Kai Ryssdal: Economists like to say that incentives matter. Make something lucrative or painful enough, and people are going to change their behavior.
That truism is playing out for a lot of public employees, as their retirement benefits are put at risk in state budget negotiations.
From WUWM in Milwaukee, Erin Toner explains.
Erin Toner: For the past two decades, 57-year-old Janet Badura worked with thousands of families as an employee of Milwaukee County. She helped parents of severely disabled children find support services, like respite care and summer camp.
Janet Badura: Well, I always thought public service was a noble profession, and I still do. I think there’s something very satisfying with working for the public good. A person with a disability myself, I have received services in the past, growing up, and so I always felt that I needed to give back.
But earlier this month, Badura signed her retirement papers, even though she planned to continue working for at least another year. She’s getting out now because state lawmakers here have approved a bill stripping public employee unions of most of their bargaining rights.
Badura worried that without collective bargaining, her agreed-upon retirement benefits could change if existing contracts were re-written. Several of Badura’s colleagues have reluctantly made the same decision.
Badura: I think it was really scary because our pensions aren’t that great. And no one wanted to retire.
Badura and her co-workers are among more than 200 Milwaukee County employees who retired between January and March — a 65 percent increase over the same period a year ago.
Gerry Schroeder is head of the county’s retirement system.
Gerry Schroeder: Janitors to entry-level clerical positions to management level. It transcends worker classification.
Along with those local government workers, nearly 5,000 state of Wisconsin employees also applied for retirement in the first quarter. It’s a choice civil servants around the country are facing as more states consider scaling back public employee benefits. In Oregon and New Jersey, public employee retirements were up about 50 percent.
Tim Sheehy is president of the Metropolitan Milwaukee Association of Commerce. He says the early retirements, along with changes to public employee health and retirement benefits, will help Wisconsin’s bottom line.

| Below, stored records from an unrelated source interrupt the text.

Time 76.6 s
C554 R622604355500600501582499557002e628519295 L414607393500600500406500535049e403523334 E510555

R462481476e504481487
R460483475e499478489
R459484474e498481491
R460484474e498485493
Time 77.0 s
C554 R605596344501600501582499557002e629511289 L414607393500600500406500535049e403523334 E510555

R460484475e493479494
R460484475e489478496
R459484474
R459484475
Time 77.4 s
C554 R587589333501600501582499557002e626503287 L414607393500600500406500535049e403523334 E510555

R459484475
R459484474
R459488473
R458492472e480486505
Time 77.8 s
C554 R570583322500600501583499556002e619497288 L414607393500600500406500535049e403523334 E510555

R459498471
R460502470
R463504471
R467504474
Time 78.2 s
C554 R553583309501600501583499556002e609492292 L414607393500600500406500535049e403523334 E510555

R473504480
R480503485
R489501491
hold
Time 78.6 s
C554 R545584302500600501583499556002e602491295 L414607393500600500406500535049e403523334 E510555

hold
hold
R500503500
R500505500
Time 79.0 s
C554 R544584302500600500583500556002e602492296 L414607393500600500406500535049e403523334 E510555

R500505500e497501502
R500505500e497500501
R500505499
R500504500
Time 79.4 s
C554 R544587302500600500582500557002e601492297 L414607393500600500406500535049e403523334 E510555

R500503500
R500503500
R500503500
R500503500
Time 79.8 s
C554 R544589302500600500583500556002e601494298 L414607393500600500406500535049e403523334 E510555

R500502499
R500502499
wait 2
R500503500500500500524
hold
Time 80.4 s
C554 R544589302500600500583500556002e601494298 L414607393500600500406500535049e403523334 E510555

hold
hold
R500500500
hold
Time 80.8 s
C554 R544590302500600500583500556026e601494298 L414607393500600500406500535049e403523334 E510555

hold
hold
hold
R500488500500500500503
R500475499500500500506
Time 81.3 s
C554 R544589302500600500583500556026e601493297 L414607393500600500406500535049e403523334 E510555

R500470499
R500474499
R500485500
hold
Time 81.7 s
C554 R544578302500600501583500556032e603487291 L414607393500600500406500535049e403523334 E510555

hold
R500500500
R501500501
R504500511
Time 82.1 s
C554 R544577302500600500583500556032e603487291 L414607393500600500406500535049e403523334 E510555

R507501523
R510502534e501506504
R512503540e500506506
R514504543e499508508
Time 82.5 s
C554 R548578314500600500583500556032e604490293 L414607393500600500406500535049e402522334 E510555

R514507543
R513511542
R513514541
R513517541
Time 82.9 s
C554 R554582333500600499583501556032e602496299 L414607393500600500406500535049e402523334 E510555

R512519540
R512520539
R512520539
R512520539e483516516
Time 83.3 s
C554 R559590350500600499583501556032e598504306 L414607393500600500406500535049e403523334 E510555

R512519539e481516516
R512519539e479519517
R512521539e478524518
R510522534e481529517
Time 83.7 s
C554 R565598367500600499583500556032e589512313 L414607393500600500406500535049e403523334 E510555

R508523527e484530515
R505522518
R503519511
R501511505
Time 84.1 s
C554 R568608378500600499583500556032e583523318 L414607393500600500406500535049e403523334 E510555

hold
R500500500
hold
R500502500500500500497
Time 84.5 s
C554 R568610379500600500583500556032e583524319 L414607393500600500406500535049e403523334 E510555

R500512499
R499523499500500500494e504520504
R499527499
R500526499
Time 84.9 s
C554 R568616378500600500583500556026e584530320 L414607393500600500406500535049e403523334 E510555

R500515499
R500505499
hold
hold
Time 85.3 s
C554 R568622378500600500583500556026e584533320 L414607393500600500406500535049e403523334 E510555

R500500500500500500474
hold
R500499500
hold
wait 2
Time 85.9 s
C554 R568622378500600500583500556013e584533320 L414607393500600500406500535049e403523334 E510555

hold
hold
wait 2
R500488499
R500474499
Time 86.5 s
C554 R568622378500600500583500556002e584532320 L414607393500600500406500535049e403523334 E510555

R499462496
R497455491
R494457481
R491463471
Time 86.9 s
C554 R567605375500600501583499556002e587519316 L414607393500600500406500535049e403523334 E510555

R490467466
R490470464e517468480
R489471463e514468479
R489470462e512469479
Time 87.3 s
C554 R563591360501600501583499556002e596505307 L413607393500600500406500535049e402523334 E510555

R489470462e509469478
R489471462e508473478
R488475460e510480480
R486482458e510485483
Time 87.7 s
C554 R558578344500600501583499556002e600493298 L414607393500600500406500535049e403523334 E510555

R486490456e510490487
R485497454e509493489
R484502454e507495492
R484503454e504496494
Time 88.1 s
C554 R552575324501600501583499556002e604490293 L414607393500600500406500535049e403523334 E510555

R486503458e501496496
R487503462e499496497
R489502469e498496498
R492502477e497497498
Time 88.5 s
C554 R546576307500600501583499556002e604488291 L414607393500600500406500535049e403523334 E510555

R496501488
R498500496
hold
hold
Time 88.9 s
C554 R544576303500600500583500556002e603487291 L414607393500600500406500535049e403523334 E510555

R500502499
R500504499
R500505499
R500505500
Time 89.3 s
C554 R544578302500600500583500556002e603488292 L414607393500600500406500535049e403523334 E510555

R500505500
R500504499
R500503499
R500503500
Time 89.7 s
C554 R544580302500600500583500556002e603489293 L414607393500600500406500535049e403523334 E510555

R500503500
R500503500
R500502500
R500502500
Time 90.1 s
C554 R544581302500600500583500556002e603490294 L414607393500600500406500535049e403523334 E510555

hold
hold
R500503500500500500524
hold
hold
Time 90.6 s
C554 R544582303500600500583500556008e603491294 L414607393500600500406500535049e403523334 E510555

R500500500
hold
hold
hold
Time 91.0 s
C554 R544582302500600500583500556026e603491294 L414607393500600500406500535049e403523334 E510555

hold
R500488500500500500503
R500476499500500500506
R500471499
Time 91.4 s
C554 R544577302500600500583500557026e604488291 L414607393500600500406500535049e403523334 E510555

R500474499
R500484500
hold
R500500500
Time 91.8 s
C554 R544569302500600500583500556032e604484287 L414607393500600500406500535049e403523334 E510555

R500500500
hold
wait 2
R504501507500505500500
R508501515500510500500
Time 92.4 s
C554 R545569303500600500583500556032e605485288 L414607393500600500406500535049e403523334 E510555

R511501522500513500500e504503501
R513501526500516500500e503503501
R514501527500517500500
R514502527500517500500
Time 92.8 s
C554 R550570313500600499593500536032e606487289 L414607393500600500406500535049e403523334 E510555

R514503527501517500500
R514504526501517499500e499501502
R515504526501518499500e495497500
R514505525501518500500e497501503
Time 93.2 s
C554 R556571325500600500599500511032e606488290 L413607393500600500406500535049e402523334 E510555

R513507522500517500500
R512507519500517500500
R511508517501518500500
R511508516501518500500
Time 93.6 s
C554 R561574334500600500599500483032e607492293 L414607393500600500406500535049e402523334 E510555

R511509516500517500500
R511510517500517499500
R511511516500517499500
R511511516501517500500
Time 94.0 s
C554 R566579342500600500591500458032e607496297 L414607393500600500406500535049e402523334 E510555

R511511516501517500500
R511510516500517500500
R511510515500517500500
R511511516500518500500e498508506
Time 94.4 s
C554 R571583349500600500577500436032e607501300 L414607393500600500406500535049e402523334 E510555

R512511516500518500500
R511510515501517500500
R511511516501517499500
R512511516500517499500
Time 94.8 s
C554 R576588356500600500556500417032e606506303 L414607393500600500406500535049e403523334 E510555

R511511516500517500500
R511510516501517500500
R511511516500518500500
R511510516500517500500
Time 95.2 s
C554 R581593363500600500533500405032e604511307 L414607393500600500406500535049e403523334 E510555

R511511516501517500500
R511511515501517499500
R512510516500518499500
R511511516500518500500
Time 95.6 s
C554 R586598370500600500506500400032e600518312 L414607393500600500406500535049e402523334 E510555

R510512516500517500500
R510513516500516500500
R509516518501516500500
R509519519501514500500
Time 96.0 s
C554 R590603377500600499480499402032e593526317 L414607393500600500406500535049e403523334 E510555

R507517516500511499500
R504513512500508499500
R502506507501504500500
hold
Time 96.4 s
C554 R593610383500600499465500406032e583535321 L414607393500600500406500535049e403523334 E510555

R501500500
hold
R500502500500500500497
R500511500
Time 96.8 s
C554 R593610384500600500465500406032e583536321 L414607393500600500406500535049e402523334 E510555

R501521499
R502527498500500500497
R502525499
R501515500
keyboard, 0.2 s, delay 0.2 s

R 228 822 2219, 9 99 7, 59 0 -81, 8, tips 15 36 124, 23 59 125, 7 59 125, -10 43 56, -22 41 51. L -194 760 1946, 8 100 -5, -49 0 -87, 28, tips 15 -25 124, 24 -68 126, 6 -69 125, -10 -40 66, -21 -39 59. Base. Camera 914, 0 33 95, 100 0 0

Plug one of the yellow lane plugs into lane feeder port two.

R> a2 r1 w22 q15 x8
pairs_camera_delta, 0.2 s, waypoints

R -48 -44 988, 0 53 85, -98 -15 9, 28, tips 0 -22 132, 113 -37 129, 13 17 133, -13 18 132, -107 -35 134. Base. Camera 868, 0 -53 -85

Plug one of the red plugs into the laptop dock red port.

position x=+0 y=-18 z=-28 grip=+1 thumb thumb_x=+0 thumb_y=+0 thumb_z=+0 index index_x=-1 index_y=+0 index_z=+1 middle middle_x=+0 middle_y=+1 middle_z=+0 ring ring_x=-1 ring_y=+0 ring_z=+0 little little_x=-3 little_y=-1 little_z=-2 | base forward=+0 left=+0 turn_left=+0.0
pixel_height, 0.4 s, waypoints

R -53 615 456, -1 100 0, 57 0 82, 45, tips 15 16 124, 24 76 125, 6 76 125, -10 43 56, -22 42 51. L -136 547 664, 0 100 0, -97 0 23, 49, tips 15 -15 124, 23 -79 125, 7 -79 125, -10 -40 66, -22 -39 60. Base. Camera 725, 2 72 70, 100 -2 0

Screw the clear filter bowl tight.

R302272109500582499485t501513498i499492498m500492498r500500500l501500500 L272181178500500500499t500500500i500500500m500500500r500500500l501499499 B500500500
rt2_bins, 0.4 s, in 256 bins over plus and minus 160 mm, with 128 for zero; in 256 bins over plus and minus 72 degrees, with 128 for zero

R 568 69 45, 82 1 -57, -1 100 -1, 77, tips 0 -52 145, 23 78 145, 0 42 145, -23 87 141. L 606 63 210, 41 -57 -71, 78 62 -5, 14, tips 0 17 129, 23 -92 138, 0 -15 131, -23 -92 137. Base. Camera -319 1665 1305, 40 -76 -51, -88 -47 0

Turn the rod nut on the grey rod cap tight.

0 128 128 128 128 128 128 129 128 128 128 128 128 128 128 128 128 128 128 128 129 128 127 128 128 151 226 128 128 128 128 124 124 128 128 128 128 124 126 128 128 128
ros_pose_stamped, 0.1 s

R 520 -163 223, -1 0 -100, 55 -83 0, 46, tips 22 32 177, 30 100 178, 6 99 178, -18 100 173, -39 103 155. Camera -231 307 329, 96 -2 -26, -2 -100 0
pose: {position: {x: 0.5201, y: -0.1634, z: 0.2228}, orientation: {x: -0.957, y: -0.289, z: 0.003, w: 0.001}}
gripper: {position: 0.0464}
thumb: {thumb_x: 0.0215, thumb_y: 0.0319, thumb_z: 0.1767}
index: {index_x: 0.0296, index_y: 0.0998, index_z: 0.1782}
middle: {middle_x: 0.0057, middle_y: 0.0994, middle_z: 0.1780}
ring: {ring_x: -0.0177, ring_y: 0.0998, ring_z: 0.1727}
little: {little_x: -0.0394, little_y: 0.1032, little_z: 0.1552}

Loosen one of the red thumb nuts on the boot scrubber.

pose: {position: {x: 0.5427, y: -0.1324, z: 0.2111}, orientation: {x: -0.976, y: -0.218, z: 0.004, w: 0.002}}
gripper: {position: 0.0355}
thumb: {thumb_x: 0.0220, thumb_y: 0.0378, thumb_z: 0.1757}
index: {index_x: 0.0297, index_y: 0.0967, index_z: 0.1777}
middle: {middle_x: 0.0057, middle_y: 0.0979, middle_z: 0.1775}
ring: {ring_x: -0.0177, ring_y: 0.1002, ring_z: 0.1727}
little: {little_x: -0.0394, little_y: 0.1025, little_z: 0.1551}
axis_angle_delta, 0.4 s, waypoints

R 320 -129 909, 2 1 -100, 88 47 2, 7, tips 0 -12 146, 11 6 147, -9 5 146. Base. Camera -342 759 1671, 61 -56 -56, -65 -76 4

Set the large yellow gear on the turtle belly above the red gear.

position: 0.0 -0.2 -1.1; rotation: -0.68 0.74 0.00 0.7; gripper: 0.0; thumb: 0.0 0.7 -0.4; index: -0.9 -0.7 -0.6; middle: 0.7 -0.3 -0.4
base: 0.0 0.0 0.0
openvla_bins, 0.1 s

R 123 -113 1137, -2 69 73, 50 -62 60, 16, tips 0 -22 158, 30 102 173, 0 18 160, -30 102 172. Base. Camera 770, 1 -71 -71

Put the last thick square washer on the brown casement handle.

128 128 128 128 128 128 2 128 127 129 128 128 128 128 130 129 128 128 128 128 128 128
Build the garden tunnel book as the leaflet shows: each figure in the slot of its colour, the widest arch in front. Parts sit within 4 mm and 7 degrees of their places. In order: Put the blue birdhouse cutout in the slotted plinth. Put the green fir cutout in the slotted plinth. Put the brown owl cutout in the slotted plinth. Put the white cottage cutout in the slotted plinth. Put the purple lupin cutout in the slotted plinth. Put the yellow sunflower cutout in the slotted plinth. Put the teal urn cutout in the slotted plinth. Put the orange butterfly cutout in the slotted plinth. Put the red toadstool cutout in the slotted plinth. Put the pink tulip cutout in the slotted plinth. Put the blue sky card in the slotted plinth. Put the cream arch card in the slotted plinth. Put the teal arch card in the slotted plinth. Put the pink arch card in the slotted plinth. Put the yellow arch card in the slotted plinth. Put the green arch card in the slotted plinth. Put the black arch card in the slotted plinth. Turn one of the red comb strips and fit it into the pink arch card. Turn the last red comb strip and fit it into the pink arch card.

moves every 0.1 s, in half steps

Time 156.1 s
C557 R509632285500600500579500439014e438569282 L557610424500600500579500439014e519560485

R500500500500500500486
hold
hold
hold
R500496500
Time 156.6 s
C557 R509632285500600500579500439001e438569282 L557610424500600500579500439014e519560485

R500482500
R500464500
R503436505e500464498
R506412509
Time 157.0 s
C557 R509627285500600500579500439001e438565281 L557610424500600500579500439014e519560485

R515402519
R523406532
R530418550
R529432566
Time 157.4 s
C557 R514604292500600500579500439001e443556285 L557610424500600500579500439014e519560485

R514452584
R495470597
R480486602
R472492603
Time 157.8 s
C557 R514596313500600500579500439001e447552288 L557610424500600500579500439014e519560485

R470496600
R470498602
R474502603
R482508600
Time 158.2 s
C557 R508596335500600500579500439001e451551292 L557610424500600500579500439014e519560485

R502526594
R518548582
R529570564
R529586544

Tim Sheehy: There’s no question that the state has a tremendous fiscal imbalance. It’s got a $3.6 billion deficit. It’s a deficit we’ve carried since I can remember, and so this is an opportunity to kind of right the ship.
Many in the ranks of the newly retired are teachers. Sixty-year-old Claudia Caves teaches English at Kettle Moraine High School in southeast Wisconsin. She’s leaving the classroom for good this summer, three years earlier than planned.
Claudia Caves: I have a master’s degree plus 36 credits and I’m a National Board-certified teacher, and I’m taking all that experience right out the door with me.
The rush among some public employees to enter their Golden Years early could be a mixed blessing. Governments save a lot of money when their more senior and highest-paid employees leave. But those workers take with them a wealth of knowledge and experience.
Brooks Holtom is a professor of management at Georgetown University.
Brooks Holtom: If you believe that people continually improve their skills over time, losing your most experienced workers could be very difficult for an organization.
But it appears some local governments are having it both ways: cutting costs and keeping experience. In Wisconsin, some new retirees who’ve started collecting their pensions have been hired back into their old government jobs — as contract workers without benefits.
In Milwaukee, I’m Erin Toner for Marketplace.